Une nouvelle gouvernance en Afrique naîtra donc d’un processus de construction collective d’un système de valeurs, de structures et de mode de faire, qui trouvera sa légitimité dans sa capacité à concilier l’unité nécessaire à toute collectivité humaine et la diversité d’un monde de plus en plus complexe. La question de la légitimité est de ce fait centrale dans le débat sur la définition de principes et de nouvelles modalités (les règles du jeu) de gestion de l’espace public ; d’où le concept de la gouvernance légitime.

L’approche de la gouvernance légitime se fonde aussi sur une triple nécessité :

  1. d’abord la nécessité de relier les initiatives, les expériences et les propositions faites à différentes échelles de gouvernance (du local au mondial) et de faire le lien entre débats africains et autres espaces internationaux de débat,
  2. ensuite, celle de lier l’action à la réflexion, c'est-à-dire d’ancrer les propositions dans l’expérience concrète des acteurs,
  3. et enfin celle de partir et de satisfaire les besoins et les aspirations (matérielles et immatérielles) des populations.

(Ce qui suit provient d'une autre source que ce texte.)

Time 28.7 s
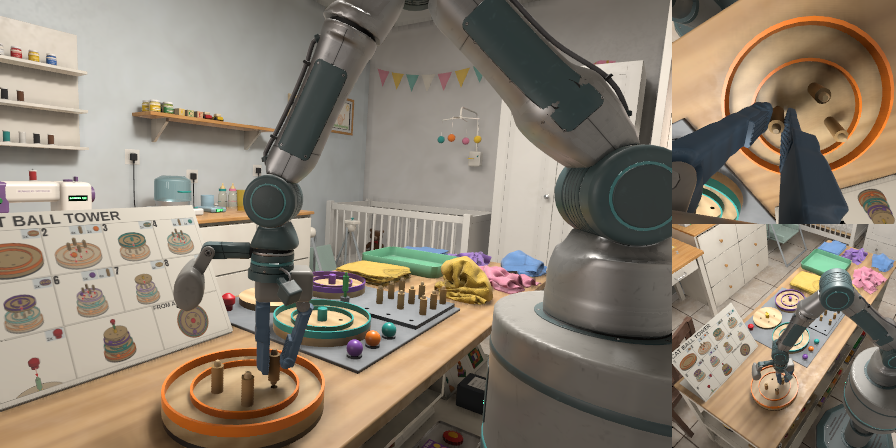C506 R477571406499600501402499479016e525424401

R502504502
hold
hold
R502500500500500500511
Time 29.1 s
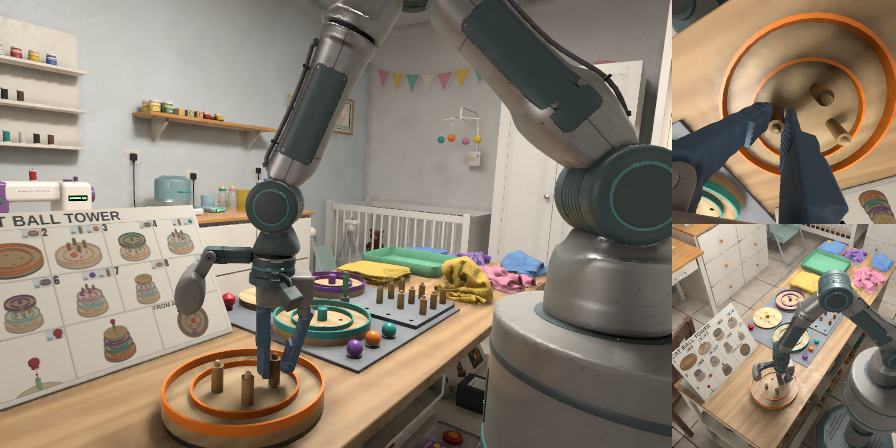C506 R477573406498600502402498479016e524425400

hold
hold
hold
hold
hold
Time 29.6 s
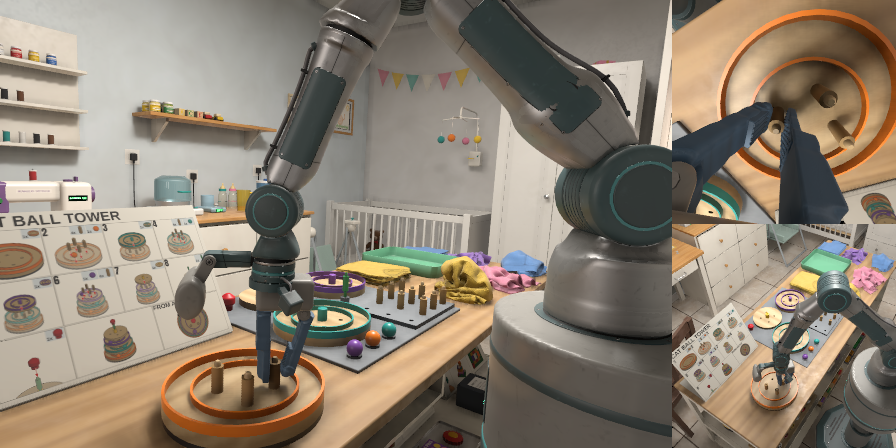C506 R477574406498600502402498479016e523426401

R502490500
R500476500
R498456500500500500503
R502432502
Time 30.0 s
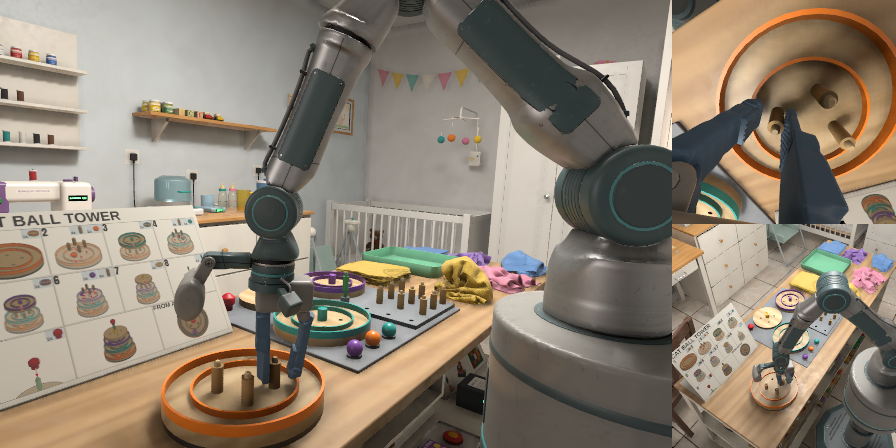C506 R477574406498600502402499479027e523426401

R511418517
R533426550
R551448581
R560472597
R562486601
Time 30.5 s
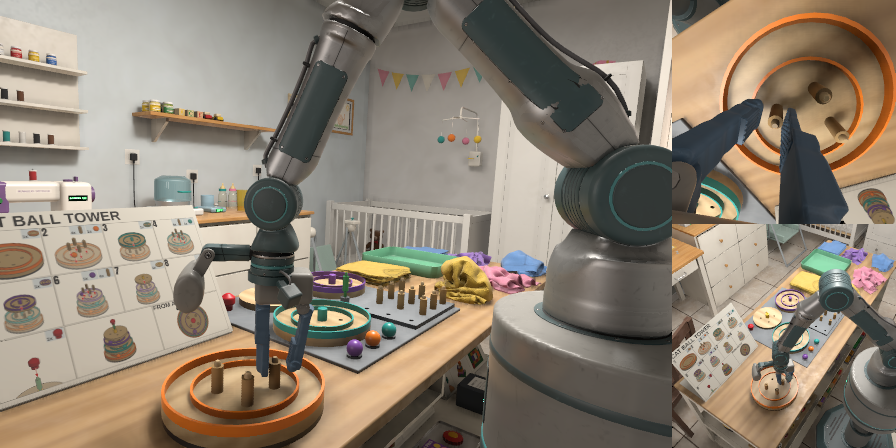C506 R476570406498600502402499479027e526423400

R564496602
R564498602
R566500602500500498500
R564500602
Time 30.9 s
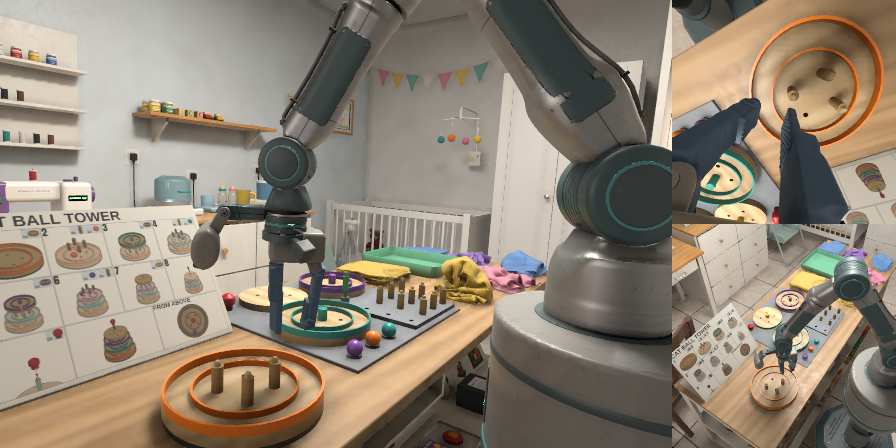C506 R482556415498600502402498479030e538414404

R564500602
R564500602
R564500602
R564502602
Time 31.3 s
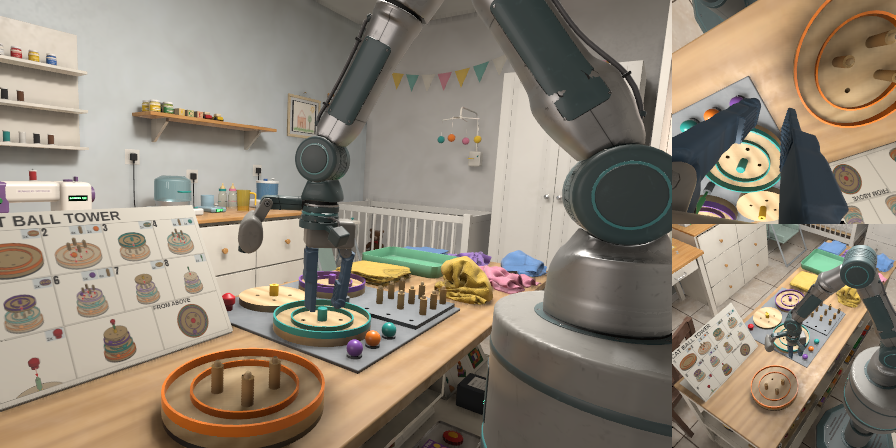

Enfin, les « modes de faire » de la gouvernance légitime doivent être :

  1. consensuels : la recherche du consensus (le consentement des parties) est la règle première pour la prise de décision ;
  2. inclusifs : ne laisser aucun groupe ni individu au bord de la route ;
  3. enracinés dans l’histoire et la mémoire collective des acteurs et de leurs sociétés.

Les acteurs de la gouvernance légitime doivent être solidaires, se mettre dans l’attitude d’assumer pleinement leurs responsabilités et enfin avoir une maîtrise, donc ne pas subir les changements que l’évolution de leurs sociétés et du monde exigent.